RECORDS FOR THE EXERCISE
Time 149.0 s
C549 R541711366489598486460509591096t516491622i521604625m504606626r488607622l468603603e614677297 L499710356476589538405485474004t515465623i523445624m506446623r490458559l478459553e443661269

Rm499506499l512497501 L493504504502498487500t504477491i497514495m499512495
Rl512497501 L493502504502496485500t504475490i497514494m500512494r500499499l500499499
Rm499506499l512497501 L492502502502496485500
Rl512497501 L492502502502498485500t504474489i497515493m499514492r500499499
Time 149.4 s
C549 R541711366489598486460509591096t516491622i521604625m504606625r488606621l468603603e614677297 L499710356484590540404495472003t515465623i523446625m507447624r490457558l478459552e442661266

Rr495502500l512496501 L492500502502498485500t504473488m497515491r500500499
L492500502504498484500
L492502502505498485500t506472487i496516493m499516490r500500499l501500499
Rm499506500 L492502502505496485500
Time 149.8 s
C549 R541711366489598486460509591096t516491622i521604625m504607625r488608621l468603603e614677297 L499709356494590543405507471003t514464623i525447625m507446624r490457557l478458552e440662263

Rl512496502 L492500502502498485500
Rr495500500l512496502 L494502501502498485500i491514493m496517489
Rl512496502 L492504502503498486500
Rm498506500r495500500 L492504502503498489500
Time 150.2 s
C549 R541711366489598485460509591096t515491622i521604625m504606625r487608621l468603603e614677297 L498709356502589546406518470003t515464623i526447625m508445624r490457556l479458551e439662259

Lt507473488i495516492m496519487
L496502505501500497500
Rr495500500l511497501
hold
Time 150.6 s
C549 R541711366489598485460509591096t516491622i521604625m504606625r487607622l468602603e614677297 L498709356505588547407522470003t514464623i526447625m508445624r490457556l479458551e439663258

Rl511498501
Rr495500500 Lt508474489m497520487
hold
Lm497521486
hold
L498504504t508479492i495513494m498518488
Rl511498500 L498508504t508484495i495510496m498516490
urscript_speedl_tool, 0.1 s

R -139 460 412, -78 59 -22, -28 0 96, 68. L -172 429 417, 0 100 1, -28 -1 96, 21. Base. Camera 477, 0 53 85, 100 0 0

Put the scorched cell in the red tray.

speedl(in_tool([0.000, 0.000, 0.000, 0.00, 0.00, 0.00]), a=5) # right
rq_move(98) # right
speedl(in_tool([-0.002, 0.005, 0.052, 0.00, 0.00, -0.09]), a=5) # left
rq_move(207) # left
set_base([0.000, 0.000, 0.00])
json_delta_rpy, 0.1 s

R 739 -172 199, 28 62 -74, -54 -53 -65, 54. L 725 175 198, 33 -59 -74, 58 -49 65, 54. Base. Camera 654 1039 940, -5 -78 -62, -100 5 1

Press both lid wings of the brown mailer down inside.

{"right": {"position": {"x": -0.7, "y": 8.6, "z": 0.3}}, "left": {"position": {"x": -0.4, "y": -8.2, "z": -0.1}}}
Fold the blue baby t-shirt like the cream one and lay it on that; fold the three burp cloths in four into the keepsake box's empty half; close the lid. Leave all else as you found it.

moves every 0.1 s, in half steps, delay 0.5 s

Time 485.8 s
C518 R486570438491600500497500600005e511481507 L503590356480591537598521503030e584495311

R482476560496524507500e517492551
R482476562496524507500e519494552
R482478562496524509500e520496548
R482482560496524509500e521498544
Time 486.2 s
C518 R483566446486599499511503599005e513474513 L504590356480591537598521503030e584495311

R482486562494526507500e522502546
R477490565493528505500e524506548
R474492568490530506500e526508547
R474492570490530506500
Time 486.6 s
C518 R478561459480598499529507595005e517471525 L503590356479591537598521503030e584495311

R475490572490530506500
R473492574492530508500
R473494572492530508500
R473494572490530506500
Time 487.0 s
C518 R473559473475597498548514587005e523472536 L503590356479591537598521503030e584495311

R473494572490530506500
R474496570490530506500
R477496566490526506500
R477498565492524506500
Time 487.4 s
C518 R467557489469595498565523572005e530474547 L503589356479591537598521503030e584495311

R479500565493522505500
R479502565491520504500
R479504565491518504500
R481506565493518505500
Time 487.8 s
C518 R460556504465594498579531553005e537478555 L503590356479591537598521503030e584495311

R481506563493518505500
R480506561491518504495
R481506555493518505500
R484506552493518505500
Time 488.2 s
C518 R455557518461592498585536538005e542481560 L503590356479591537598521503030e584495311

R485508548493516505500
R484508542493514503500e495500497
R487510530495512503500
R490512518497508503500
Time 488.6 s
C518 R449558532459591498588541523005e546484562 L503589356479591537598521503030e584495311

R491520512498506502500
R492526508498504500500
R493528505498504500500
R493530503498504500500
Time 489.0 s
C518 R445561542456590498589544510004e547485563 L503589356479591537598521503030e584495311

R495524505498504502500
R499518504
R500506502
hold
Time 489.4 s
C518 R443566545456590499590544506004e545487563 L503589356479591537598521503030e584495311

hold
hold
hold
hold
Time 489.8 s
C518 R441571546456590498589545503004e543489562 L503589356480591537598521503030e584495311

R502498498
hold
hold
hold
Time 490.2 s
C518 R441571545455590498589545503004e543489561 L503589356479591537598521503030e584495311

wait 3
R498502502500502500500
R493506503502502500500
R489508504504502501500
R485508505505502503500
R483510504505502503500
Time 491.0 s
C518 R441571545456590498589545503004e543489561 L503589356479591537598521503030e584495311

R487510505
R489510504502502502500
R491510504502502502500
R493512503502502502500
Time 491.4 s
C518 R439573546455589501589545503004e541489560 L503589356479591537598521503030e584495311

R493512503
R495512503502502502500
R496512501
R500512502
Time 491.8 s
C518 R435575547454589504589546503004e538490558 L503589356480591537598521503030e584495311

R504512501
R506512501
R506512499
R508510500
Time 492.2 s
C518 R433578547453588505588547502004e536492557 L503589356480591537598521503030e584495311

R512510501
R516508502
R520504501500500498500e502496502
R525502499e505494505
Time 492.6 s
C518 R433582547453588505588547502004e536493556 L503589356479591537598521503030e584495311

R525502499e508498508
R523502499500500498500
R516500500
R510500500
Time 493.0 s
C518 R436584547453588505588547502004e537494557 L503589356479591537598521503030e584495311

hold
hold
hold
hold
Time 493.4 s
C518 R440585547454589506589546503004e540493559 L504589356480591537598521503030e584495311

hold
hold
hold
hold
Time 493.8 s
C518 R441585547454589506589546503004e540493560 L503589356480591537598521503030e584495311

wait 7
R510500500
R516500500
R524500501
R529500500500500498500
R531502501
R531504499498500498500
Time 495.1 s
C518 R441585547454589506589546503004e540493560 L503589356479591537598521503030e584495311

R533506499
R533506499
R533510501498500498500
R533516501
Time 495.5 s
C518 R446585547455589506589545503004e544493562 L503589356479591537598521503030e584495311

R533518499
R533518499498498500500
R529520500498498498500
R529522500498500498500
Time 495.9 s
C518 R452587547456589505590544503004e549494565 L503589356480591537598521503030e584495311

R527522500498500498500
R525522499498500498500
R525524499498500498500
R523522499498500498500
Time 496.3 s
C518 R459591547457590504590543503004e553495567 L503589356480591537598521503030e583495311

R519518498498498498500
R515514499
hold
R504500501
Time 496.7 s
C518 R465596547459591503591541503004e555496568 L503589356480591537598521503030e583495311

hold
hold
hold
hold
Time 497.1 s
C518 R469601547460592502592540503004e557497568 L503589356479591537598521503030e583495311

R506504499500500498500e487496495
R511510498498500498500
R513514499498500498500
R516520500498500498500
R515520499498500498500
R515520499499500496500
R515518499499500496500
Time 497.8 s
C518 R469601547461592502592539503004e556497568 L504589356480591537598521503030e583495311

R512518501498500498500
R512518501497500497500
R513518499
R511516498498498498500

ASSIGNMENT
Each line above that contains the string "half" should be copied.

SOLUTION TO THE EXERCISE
Fold the blue baby t-shirt like the cream one and lay it on that; fold the three burp cloths in four into the keepsake box's empty half; close the lid. Leave all else as you found it.
moves every 0.1 s, in half steps, delay 0.5 s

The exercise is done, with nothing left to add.